Let’s say we want to ask:

If the test on a random fetus gives a \(Pos\) result, what is the probability that fetus actually is \(DS^+\)? In other words, what is \(P(DS^+|Pos)\)?

How can we formulate this problem in terms of Bayes’ rule?

First, we need the priors, or states of nature:

  • \(P(DS^+) = 0.001\) : Rate of Down’s syndrome
  • \(P(DS^-) = 0.999\)

The established rates of detection of the test, which give us our likelihoods, are as follows:

  • \(P(Pos|DS^+) = 0.6\)
    • True Positive (sensitivity): The test was positive, and the fetus has DS
  • \(P(Neg|DS^+) = 0.4\)
    • False Negative : The test was negative, however the fetus has DS
  • \(P(Neg|DS^-) = 0.95\)
    • True Negative : The test was negative, and the fetus does not have DS
  • \(P(Pos|DS^-) = 0.05\)
    • False Positive : Test was positive, but the fetus does not have DS

Using the Bayes’ theorem above, let’s set A to be the test result, \([Pos|Neg]\), and B to be DS status, \([DS^+|DS^-]\). Now we can formulate our problem as:

\[P(DS^+|Pos) = \frac{P(Pos|DS^+) * P(DS^+)}{P(Pos)}\]

We are given the values for the numerator, but we need the values for the denominator. For this we can use our law of total probability.

\(\Rightarrow\) Q: What is the formula we need to construct the denominator?

Answer

By the law of total probablity:

\[ P(Pos) = P(Pos|DS^+)*P(DS^+) + P(Pos|DS^-)*P(DS^-) \]

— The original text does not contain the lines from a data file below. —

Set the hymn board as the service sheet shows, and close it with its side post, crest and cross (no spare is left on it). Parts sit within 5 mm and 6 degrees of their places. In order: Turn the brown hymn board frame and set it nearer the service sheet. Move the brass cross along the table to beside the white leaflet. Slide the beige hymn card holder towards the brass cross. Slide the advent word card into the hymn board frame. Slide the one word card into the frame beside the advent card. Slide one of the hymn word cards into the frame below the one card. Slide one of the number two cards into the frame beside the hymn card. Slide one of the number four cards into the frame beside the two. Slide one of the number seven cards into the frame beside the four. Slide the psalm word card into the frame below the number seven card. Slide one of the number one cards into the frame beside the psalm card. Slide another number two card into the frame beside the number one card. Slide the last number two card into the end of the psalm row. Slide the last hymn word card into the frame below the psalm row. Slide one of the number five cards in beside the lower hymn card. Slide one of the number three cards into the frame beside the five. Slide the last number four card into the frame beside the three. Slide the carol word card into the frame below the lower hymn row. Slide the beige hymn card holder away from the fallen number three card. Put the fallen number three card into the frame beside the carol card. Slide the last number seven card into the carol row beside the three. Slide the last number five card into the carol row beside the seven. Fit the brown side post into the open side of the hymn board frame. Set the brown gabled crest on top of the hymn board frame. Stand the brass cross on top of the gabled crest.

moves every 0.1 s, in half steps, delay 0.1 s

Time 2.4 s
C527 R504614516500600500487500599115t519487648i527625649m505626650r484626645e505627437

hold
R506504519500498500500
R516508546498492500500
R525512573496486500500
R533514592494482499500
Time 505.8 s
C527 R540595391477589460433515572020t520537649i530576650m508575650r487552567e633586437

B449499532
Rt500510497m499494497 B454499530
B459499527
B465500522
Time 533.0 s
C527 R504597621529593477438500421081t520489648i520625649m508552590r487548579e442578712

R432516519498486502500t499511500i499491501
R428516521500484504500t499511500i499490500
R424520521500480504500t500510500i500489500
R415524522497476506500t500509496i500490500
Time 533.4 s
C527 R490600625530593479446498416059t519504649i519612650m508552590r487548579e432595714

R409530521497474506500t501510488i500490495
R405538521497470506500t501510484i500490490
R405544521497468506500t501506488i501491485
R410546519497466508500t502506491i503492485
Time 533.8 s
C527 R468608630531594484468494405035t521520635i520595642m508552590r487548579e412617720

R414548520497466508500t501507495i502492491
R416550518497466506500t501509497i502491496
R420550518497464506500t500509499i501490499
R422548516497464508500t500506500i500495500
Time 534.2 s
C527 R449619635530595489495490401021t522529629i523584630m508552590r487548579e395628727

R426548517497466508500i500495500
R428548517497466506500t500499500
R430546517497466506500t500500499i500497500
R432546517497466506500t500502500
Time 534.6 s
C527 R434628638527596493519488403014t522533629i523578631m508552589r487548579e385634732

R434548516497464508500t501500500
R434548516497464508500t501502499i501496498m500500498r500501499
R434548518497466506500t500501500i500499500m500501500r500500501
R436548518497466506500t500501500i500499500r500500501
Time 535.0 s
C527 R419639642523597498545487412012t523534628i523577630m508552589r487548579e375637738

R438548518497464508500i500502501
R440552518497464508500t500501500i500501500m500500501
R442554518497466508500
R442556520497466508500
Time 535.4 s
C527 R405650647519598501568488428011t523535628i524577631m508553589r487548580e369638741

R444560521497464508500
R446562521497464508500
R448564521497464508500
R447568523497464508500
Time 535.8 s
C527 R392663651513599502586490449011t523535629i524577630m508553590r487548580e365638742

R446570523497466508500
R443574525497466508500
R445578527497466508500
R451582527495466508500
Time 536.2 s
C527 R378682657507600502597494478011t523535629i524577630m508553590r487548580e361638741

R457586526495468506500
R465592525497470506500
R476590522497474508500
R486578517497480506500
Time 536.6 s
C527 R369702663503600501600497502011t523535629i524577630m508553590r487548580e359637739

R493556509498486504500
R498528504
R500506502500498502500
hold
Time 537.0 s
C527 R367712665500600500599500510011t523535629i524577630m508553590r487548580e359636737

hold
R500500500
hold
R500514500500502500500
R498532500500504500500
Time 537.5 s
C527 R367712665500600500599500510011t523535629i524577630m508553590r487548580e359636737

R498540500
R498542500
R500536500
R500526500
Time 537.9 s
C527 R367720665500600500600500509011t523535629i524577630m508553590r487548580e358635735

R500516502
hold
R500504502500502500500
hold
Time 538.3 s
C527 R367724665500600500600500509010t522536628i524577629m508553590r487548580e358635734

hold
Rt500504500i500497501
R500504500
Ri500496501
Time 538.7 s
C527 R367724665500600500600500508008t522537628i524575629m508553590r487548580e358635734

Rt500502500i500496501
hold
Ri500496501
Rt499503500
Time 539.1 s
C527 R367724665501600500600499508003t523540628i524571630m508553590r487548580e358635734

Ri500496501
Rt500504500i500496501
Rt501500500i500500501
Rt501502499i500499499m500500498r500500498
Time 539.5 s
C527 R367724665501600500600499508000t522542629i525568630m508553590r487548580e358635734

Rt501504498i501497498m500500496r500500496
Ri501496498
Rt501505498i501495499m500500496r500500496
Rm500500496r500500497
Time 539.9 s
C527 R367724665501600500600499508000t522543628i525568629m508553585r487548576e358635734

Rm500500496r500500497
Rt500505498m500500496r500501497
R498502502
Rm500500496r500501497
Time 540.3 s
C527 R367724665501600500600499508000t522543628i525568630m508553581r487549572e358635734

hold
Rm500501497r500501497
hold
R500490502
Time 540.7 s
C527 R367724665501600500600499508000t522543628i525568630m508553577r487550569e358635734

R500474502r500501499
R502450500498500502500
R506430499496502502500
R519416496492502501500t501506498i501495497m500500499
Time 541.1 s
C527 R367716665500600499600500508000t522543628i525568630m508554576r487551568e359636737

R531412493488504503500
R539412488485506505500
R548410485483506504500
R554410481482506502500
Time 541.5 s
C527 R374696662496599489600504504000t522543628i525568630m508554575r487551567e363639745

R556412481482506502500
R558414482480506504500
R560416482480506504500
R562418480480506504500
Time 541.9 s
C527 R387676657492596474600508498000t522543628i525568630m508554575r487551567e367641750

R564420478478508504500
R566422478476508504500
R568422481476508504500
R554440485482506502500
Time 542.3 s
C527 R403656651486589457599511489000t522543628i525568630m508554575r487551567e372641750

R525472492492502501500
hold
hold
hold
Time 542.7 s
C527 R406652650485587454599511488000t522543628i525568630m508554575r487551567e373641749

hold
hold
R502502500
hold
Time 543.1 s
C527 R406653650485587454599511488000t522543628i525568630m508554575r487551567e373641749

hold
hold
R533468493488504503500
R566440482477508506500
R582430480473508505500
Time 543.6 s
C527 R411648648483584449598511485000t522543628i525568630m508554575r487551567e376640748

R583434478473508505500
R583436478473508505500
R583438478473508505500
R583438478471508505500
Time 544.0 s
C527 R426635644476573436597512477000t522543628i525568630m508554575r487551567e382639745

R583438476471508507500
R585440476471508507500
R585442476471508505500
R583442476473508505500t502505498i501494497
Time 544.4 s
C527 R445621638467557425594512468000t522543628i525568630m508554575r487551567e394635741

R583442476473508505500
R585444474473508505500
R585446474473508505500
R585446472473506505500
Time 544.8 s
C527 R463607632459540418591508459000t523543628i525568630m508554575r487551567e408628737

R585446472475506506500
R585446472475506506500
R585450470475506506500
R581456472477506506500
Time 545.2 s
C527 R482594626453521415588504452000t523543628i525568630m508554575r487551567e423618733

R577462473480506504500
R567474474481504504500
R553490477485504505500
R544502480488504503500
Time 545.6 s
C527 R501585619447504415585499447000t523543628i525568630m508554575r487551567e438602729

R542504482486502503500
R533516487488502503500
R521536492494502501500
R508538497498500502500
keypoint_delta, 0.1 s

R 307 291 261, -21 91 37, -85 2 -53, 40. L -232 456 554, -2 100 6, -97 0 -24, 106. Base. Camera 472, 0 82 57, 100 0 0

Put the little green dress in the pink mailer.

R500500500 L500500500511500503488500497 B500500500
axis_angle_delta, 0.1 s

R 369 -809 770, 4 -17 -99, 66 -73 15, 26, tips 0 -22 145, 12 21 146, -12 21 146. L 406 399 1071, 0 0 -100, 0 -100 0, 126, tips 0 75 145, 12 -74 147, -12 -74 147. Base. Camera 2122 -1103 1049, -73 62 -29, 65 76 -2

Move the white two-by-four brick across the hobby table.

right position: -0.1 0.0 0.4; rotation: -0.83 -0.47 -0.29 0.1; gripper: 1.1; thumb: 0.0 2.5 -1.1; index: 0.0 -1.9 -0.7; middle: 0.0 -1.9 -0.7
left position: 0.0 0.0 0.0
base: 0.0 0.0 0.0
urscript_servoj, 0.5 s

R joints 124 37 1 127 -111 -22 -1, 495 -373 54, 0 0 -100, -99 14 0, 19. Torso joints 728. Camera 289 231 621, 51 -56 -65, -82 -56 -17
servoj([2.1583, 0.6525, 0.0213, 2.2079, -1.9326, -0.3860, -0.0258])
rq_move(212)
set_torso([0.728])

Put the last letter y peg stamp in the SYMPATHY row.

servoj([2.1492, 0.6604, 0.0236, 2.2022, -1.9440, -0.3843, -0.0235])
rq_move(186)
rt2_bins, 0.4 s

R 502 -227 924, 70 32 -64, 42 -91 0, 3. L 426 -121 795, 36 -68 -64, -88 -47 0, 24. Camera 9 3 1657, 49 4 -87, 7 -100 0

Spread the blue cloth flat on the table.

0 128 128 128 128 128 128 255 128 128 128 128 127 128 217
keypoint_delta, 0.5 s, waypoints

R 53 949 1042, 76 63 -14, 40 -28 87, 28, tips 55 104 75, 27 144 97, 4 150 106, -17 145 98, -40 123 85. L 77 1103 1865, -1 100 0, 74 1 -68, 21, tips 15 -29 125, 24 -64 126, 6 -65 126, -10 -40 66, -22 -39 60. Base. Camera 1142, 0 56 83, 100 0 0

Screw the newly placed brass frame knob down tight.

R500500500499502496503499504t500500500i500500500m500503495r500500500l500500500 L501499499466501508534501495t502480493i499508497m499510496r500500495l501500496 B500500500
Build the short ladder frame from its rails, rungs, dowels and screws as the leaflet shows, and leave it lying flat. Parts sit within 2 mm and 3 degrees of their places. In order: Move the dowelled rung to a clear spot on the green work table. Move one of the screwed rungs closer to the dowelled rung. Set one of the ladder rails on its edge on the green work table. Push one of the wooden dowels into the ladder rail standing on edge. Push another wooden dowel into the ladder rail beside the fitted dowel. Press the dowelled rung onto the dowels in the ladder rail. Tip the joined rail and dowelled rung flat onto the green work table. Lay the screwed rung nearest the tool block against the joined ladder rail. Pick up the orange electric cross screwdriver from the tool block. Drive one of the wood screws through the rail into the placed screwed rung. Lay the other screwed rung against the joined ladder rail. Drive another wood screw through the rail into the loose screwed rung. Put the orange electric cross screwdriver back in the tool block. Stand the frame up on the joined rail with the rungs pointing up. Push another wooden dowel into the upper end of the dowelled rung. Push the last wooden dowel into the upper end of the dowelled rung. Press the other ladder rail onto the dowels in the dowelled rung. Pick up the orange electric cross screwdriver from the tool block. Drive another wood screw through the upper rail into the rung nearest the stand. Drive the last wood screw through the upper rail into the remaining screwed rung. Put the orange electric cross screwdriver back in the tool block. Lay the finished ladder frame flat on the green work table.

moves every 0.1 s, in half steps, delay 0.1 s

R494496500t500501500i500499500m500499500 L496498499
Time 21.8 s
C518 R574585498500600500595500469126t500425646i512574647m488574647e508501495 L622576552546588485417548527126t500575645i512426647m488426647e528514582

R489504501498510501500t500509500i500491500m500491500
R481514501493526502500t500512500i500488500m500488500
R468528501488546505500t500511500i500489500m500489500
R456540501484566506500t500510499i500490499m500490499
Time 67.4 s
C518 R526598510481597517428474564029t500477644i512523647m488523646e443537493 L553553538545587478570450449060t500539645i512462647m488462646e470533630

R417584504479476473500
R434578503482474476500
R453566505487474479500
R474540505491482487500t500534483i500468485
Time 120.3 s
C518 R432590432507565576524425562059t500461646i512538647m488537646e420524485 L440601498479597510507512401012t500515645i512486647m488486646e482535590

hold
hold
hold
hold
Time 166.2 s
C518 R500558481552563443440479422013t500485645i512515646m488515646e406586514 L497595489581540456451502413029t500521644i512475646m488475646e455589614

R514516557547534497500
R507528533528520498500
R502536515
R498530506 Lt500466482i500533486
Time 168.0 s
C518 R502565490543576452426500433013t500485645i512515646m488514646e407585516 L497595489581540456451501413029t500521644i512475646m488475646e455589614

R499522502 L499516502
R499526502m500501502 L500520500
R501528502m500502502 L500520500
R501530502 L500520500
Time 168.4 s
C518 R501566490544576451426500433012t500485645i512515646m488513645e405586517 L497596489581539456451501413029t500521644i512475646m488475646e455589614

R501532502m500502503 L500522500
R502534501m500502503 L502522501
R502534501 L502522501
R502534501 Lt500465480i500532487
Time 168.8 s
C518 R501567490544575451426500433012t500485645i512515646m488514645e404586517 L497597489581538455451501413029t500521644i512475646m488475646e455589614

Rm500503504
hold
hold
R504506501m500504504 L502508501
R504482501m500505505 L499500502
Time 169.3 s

\(\Rightarrow\) Q: What is the final formula and the result after plugging in all of the corresponding values?

Answer

\[\begin{aligned} P(DS^+|Pos) &= \frac{P(Pos|DS^+) * P(DS^+)}{P(DS^+) * P(Pos|DS^+) + P(DS^-)*P(Pos|DS^-)} \\ &= \frac{0.6*0.001}{0.6*0.001 + 0.999*0.05} \end{aligned}\]

result = 0.6*0.001 / (0.6*0.001 + 0.999*0.05)
round(result*100, 2)
## [1] 1.19

The answer is 1.19%. This means that almost 99% of positive results will be false positives! Even though the FP rate is only 5%, the incidence of Down’s is so low that the vast majority of cases that do return a positive test will not actually have Down’s syndrome.

In many cases, it’s better to err on the side of caution, and any positive test results can be confirmed by further testing.